Pendant le procès, très médiatisé, on apprendra que Marguerite Steinheil avait énormément d’admirateurs, parmi lesquels le roi Sisowath du Cambodge. L’opposition cherchera à faire de cette affaire un procès politique et l’on accusera au passage Mme Steinheil d’avoir empoisonné Félix Faure, pour le compte d’un parti antisémite.

Le 14 novembre 1909, après une plaidoirie de son avocat ayant duré plus de 7 heures, elle sera acquittée bien que le juge ait qualifié son discours de « tissus de mensonges ».
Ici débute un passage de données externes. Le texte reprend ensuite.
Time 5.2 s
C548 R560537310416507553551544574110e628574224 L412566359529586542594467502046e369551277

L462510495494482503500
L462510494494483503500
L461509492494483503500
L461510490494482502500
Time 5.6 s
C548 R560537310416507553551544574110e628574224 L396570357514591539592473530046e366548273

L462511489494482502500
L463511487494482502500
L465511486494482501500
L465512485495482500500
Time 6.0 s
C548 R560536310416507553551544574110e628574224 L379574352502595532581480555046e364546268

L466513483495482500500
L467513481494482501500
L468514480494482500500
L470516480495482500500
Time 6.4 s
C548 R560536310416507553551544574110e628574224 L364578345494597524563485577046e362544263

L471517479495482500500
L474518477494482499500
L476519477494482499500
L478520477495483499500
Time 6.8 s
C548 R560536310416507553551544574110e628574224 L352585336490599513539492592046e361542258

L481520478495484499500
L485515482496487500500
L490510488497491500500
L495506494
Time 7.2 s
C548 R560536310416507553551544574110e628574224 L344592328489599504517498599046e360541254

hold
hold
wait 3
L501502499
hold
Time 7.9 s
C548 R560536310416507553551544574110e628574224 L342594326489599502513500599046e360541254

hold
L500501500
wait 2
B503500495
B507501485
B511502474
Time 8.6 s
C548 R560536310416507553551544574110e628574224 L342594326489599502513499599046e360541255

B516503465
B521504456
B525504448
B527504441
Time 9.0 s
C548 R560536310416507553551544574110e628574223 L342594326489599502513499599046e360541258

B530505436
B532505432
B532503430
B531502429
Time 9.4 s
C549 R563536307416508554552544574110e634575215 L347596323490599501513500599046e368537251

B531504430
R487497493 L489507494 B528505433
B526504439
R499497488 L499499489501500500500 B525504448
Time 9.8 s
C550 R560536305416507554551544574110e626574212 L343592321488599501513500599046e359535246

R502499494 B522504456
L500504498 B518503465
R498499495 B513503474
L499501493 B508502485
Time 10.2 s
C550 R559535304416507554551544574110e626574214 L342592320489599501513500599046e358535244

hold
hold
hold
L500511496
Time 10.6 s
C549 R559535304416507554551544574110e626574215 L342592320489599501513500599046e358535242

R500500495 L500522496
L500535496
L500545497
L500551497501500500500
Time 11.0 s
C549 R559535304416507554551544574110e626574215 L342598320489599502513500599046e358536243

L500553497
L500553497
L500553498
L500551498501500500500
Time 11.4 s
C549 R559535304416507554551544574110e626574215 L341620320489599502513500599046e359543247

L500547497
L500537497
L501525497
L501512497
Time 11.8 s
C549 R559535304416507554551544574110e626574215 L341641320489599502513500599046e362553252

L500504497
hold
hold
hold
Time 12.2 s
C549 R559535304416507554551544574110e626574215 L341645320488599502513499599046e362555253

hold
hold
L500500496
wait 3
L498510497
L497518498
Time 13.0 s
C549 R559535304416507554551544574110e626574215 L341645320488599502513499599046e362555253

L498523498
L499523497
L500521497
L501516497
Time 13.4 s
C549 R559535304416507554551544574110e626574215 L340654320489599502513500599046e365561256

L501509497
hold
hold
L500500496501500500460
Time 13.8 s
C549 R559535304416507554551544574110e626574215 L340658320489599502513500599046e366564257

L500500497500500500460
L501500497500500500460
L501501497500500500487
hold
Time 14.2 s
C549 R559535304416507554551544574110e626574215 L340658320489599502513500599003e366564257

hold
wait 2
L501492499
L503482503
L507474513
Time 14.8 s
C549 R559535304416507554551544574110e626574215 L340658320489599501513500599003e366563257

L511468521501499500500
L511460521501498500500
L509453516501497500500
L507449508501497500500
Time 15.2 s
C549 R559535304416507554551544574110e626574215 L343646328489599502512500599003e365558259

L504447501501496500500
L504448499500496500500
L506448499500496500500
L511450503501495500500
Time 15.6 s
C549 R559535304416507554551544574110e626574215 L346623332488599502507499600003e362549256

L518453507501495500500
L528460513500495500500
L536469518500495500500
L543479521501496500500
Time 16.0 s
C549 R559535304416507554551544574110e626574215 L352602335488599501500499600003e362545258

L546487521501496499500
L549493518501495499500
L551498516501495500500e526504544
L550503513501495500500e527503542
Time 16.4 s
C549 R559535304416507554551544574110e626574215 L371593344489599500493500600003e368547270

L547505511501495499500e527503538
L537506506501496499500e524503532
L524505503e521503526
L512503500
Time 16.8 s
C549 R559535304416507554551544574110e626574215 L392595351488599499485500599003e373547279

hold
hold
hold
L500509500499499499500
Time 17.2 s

Hypothèse sur le meurtrier ?

S’il est aujourd’hui acquis qu’elle ne peut être la meurtrière de son époux et de sa mère, on s’interroge encore sur l’identité de ce meurtrier : selon certains historiens, il s’agirait probablement d’un grand-duc de Russie, l’affaire ayant été étouffée pour raison d’État.

Une lady [modifier]

Après le procès, elle ira vivre à Londres sous le nom de Mme de Serignac. Elle rédige ses mémoires en 1912 et, le 26 juin 1917, épouse Robert Brooke Campbell Scarlett, 6e Baron Abinger (mort en 1927) et deviendra Lady Abinger.

Elle décèdera à son tour le 18 juillet 1954 dans une maison de repos à Hove, comté de... Sussex[1].